Ich hatte verschlafen, da ich mir gestern keinen Wecker gestellt hatte, und so musste ich mit leerem Magen zum Unterricht gehen- und das mit einem überaus schlecht gelaunten James Potter.
Eben genannter hatte nämlich ebenso verschlafen, und würde vielleicht immer noch im Bett liegen, hätte ich ihn nicht rauskatapultiert. Dabei hatte ich sein Passwort für die Tür nur allzu leicht erraten – „Quidditch".
Ich hatte keine zwei Versuche gebraucht.
Ob er es inzwischen geändert hatte, wusste ich nicht, doch ich war mir sicher, dass ich mein Passwort mindestens einmal im Monat ändern würde – auch wenn die Chancen ziemlich gering standen, dass James jemals auf die Idee kommen würde, sich vor meine Zimmertür zu stellen und „geriebene Affodillwurzel" zu sagen.

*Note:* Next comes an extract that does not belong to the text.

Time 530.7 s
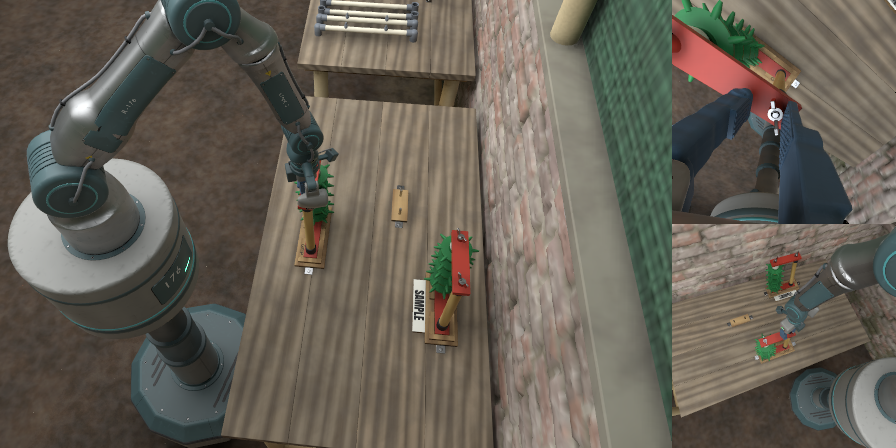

Na ja – im Großen und Ganzen war er momentan sowieso der letzte Mensch, der freiwillig in meine Nähe kommen wollte. Das wiederum machte mir schlechte Laune.
Was erwartete er denn von mir? Dass ich ihm hinterherlief, wie er es die letzten Jahre bei mir gemacht hatte? Ich war die, die ihn hassen sollte, nicht andersrum!

Umso glücklicher war ich, als wir in den düsteren Kerkern des Schlosses angekommen waren. Unser erstes Fach heute bestand aus einer Doppelstunde Zaubertränke (das hatten wir von Mary erfahren, wir selbst hatten beim Frühstück, als die Stundenpläne ausgeteilt wurden, ja gefehlt. Ein Glück, dass meine Freundinnen so mitdachten: Im Gegensatz zu James' Freunden hatten sie mir meinen Stundenplan mitgebracht).
Ich war kein großer Fan der Kerker, Zaubertränke fand ich aber dafür sehr interessant. Dieser Zweig der Magie wird ohne Zaubertstab ausgeführt und ist trotzdem genauso mächtig wie ein Fluch, vielleicht sogar noch mächtiger.
Erleichtert seufzend ließ ich mich neben Dorcas auf einen freien Platz fallen.
„Du glaubst nicht, wie seltsam...", begann ich, wurde jedoch sogleich von ihr unterbrochen.
„Tut mir leid, Lily", sagte sie und deutete nach vorne auf die Tafel, „aber wir haben dieses Jahr einen Sitzplan, da Slughorn uns das ganze Jahr über partnerweise arbeiten lassen will. Die Partner musste natürlich er raussuchen" – hier rollte sie mit den Augen- „und wegen des gemeinsamen Arbeitens und so musst du eben neben deinem Partner sitzen."
Ich warf einen Blick nach vorne. Neben Dorcas' Namen stand selbstverständlich nicht „Lily", sondern der Name eines Slytherins.
„Andrew Millert?", las ich vor. „Mein Beileid."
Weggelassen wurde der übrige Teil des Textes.